The reality is that the database design of GEDCOM is based on the limitations of the technology of the early 1980's -- almost 30 years ago. The resulting design sacrificed the principles of good database design (especially third normal form) in order to make things work within the limits of the technology of that time. We all did our database designs that way in those days: we had to live within the limits of the technology, or our systems would not work, no matter how perfectly their design followed good database design principles. So we de-normalized and made things work. Various commercial genealogical computing products have added features on top of the GEDCOM design, but the fundamental flaws of the underlying GEDCOM design doom any on-going add-on efforts to frustration and also violate the transferability of the information that is the second goal of GEDCOM.
But that was then and this is now. Those days and their severe technological limitations are gone. And yet we are still using essentially the GEDCOM database design that was developed for the technology of the 1980's. And we are paying for it in ways that we should no longer have to. Until there is a fundamental redesign of the GEDCOM database structure, we will continue to be unable to exploit modern technology fully for what it can do for genealogical computing, and we will continue to be unable to share our databases fully, without significant loss of information, especially of added media. Now that many of those implementation limitations are no longer a problem, we really need a design for lineage-linked databases that supports all of the relationships in which people existed in their lives, since all of those relationships were potential sources of records and potential sources of learning more about the people through information far beyond bare-bones blood pedigrees.
So I have put together this web page that addresses the topic in detail.
Contents
What is wrong with the current design?
Good database design relies on normalization of the data. There are various levels, but the most important is the third level. Database design that conforms to this design principle is said to be in third normal form or 3NF. This form eliminates redundancy and assures integrity. The downside of implementing this design is that views of the data that combine attributes from different relationships of data have to be run every time you want to see the data that way. In the past, this was a prohibitively high cost in the amount of time it would take to display a screen with the information that you wanted to see. So in the 1980's, databases were not designed to conform to 3NF but instead were de-normalized so that the data was stored redundantly but could quickly be displayed.
The 4-Level Location Name Nightmare
The reality is that someone lived in a house or worked in a place that had an address and was in a city. These were the two fundamental ways that they thought about where they lived. Certainly, the state and country were significant. And if they were in a rural area in the United States, the county was important. But essentially you had a place that stayed where it was while the identification at various levels altered.
The problems of denormalized location data in the existing GEDCOM design lie in the forcing of every location field to have four levels: "Chicago, Cook, Illinois, USA" -- based on cities within the United States. This led to all sorts of torturing of location data on a rack of de-normalized design. Here are some examples:
So if you are doing a population study of a particular town or parish over the course of 300 years, how do you represent the fact that while the houses never moved, all of these different political boundaries and name changes took place?
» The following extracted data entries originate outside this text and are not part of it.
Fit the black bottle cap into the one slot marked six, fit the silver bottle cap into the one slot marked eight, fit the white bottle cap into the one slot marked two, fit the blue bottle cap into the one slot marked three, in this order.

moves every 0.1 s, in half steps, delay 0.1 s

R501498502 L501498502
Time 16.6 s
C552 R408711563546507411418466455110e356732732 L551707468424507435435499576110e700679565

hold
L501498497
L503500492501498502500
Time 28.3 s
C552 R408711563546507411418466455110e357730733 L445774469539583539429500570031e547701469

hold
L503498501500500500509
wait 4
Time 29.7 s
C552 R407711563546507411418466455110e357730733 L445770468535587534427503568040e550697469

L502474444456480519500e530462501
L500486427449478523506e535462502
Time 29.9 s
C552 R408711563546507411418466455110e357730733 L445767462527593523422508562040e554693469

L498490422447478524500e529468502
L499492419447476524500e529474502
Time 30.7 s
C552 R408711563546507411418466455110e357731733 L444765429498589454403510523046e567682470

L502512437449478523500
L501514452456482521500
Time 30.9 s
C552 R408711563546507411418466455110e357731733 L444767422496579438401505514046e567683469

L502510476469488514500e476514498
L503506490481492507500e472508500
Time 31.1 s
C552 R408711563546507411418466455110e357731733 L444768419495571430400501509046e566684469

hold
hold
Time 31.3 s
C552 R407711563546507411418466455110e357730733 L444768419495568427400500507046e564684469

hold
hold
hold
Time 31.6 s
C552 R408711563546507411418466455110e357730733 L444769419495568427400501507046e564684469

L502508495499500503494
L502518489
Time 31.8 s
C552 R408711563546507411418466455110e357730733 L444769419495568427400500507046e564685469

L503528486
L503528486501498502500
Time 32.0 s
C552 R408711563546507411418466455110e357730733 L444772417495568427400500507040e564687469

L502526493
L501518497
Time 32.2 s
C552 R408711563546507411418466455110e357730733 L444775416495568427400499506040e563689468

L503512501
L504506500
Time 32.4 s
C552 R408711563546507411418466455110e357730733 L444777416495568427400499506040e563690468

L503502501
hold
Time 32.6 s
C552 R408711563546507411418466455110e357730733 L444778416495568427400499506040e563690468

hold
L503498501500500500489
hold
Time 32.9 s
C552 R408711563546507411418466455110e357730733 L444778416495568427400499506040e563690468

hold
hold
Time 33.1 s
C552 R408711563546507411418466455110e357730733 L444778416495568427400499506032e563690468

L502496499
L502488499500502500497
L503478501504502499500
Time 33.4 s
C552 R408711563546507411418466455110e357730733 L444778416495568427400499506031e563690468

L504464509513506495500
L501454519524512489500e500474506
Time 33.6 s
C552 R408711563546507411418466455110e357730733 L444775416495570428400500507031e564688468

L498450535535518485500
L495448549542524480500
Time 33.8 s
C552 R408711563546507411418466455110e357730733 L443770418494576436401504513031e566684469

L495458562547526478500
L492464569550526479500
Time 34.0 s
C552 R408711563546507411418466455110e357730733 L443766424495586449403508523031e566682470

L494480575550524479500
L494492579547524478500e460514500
Instead of a database design issue, it became a pseudo-religious issue: many people proposed or imposed THE ONE TRUE WAY that they saw this should be done. But the reality is that the problem existed entirely because of the design of the database that did not normalize the data. If the data were fully normalized (to 3NF), there would be a unique identifier for a place, and the boundaries and names of the political entities in which it sat would be held in separate relations that could be looked up using the place identifier and the date.
But the technology of the time did not permit rapid joins (the technical term for a lookup) of database relations, nor did anyone want to make the signficiant effort to create the database relations of the necessary historical information. That has changed, and the technology of today does permit rapid lookups, and the database relations of such historical information are now add-ons in some of the best commercial genealogical software products. But we are still limited because the GEDCOM database design does not support this.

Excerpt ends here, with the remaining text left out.